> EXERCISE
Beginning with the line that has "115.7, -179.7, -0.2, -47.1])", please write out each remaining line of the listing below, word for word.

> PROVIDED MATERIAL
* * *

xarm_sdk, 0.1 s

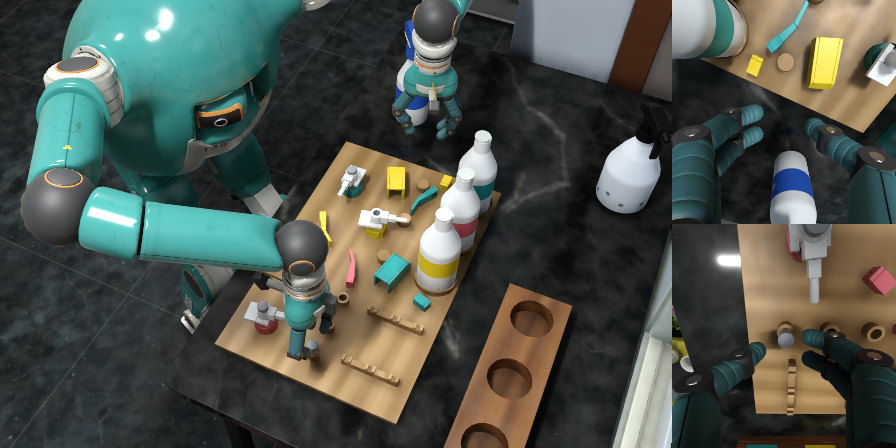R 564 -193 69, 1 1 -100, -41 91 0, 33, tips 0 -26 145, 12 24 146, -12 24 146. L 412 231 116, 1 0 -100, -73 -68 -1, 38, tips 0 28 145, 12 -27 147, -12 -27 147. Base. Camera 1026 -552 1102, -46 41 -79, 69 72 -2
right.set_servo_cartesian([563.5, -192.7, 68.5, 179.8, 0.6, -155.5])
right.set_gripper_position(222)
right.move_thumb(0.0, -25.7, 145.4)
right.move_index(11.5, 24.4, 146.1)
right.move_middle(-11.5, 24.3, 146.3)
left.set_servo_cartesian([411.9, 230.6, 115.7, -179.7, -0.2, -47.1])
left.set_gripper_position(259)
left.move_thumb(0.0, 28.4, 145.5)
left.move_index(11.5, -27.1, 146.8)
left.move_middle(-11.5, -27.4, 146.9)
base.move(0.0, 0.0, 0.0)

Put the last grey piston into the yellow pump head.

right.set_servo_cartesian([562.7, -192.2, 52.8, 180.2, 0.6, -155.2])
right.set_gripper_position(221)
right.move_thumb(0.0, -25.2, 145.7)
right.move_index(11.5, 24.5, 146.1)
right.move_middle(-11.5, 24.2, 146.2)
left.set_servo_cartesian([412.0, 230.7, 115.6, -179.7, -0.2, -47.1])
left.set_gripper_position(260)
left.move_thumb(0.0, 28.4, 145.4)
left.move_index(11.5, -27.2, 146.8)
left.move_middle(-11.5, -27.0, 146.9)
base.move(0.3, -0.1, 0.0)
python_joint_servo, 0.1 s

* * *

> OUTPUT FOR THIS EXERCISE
left.set_servo_cartesian([411.9, 230.6, 115.7, -179.7, -0.2, -47.1])
left.set_gripper_position(259)
left.move_thumb(0.0, 28.4, 145.5)
left.move_index(11.5, -27.1, 146.8)
left.move_middle(-11.5, -27.4, 146.9)
base.move(0.0, 0.0, 0.0)

Put the last grey piston into the yellow pump head.

right.set_servo_cartesian([562.7, -192.2, 52.8, 180.2, 0.6, -155.2])
right.set_gripper_position(221)
right.move_thumb(0.0, -25.2, 145.7)
right.move_index(11.5, 24.5, 146.1)
right.move_middle(-11.5, 24.2, 146.2)
left.set_servo_cartesian([412.0, 230.7, 115.6, -179.7, -0.2, -47.1])
left.set_gripper_position(260)
left.move_thumb(0.0, 28.4, 145.4)
left.move_index(11.5, -27.2, 146.8)
left.move_middle(-11.5, -27.0, 146.9)
base.move(0.3, -0.1, 0.0)
python_joint_servo, 0.1 s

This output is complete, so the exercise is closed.